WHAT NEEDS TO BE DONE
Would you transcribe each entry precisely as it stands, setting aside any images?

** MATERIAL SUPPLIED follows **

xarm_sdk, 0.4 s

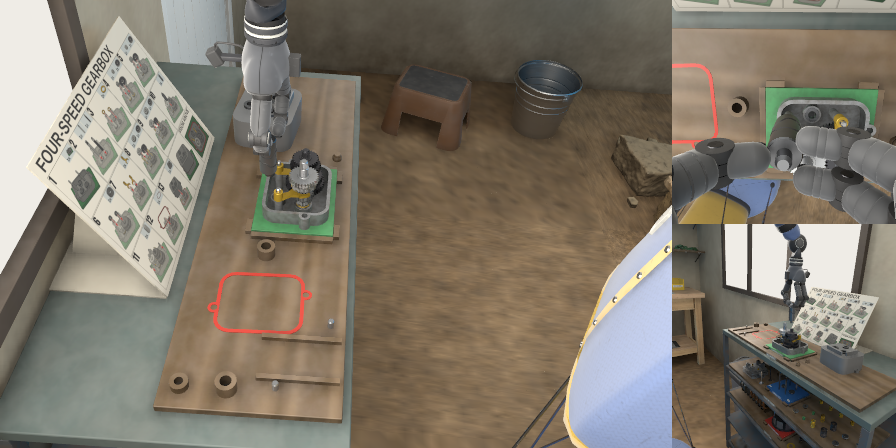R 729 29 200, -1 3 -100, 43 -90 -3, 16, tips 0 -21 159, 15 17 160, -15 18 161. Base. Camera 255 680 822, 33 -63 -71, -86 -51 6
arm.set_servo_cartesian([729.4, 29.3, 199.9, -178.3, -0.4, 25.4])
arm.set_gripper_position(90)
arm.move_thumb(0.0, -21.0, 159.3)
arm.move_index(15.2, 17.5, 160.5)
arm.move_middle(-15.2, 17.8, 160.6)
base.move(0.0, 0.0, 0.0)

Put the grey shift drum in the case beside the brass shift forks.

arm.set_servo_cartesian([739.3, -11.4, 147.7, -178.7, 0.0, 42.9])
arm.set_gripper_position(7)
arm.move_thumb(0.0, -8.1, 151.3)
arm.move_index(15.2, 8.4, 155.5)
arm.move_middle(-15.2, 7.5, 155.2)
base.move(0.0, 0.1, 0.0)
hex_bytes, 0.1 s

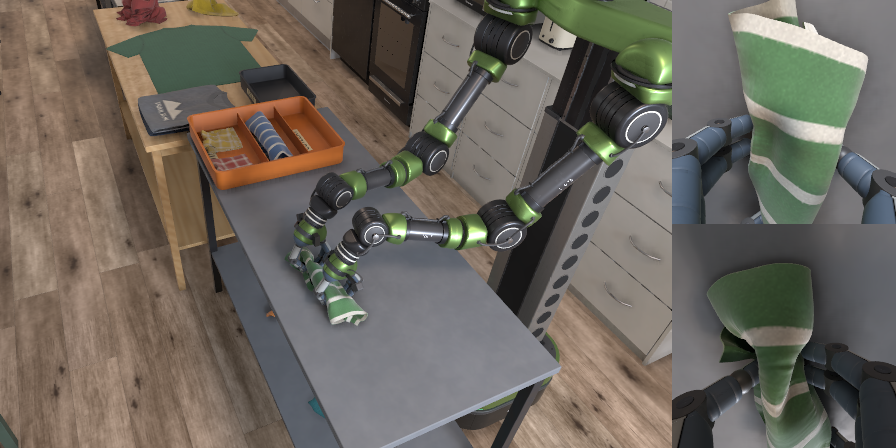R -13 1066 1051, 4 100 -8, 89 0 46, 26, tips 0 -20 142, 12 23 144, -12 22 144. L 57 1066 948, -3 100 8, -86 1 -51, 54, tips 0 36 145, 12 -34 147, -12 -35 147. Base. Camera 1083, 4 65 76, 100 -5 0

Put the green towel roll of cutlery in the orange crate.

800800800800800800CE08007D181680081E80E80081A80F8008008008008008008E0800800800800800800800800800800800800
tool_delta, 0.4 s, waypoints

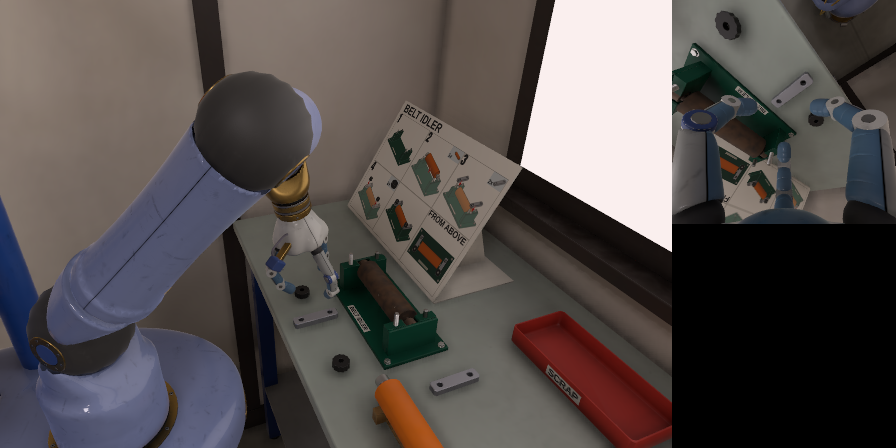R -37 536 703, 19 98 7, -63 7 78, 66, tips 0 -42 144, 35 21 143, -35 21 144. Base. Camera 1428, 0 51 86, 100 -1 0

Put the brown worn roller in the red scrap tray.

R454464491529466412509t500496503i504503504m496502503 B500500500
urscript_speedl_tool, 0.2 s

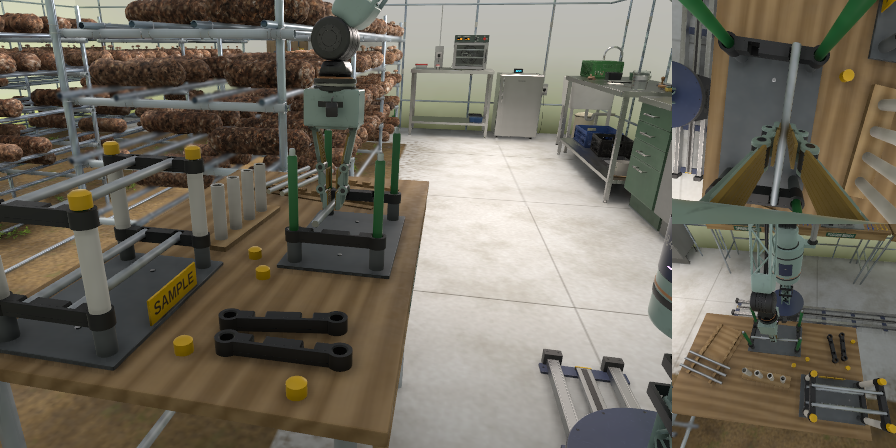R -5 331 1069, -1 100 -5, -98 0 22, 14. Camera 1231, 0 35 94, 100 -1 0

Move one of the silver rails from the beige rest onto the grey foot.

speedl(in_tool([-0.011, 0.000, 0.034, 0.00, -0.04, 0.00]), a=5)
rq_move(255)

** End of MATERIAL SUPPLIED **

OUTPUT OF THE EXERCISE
xarm_sdk, 0.4 s

R 729 29 200, -1 3 -100, 43 -90 -3, 16, tips 0 -21 159, 15 17 160, -15 18 161. Base. Camera 255 680 822, 33 -63 -71, -86 -51 6
arm.set_servo_cartesian([729.4, 29.3, 199.9, -178.3, -0.4, 25.4])
arm.set_gripper_position(90)
arm.move_thumb(0.0, -21.0, 159.3)
arm.move_index(15.2, 17.5, 160.5)
arm.move_middle(-15.2, 17.8, 160.6)
base.move(0.0, 0.0, 0.0)

Put the grey shift drum in the case beside the brass shift forks.

arm.set_servo_cartesian([739.3, -11.4, 147.7, -178.7, 0.0, 42.9])
arm.set_gripper_position(7)
arm.move_thumb(0.0, -8.1, 151.3)
arm.move_index(15.2, 8.4, 155.5)
arm.move_middle(-15.2, 7.5, 155.2)
base.move(0.0, 0.1, 0.0)
hex_bytes, 0.1 s

R -13 1066 1051, 4 100 -8, 89 0 46, 26, tips 0 -20 142, 12 23 144, -12 22 144. L 57 1066 948, -3 100 8, -86 1 -51, 54, tips 0 36 145, 12 -34 147, -12 -35 147. Base. Camera 1083, 4 65 76, 100 -5 0

Put the green towel roll of cutlery in the orange crate.

800800800800800800CE08007D181680081E80E80081A80F8008008008008008008E0800800800800800800800800800800800800
tool_delta, 0.4 s, waypoints

R -37 536 703, 19 98 7, -63 7 78, 66, tips 0 -42 144, 35 21 143, -35 21 144. Base. Camera 1428, 0 51 86, 100 -1 0

Put the brown worn roller in the red scrap tray.

R454464491529466412509t500496503i504503504m496502503 B500500500
urscript_speedl_tool, 0.2 s

R -5 331 1069, -1 100 -5, -98 0 22, 14. Camera 1231, 0 35 94, 100 -1 0

Move one of the silver rails from the beige rest onto the grey foot.

speedl(in_tool([-0.011, 0.000, 0.034, 0.00, -0.04, 0.00]), a=5)
rq_move(255)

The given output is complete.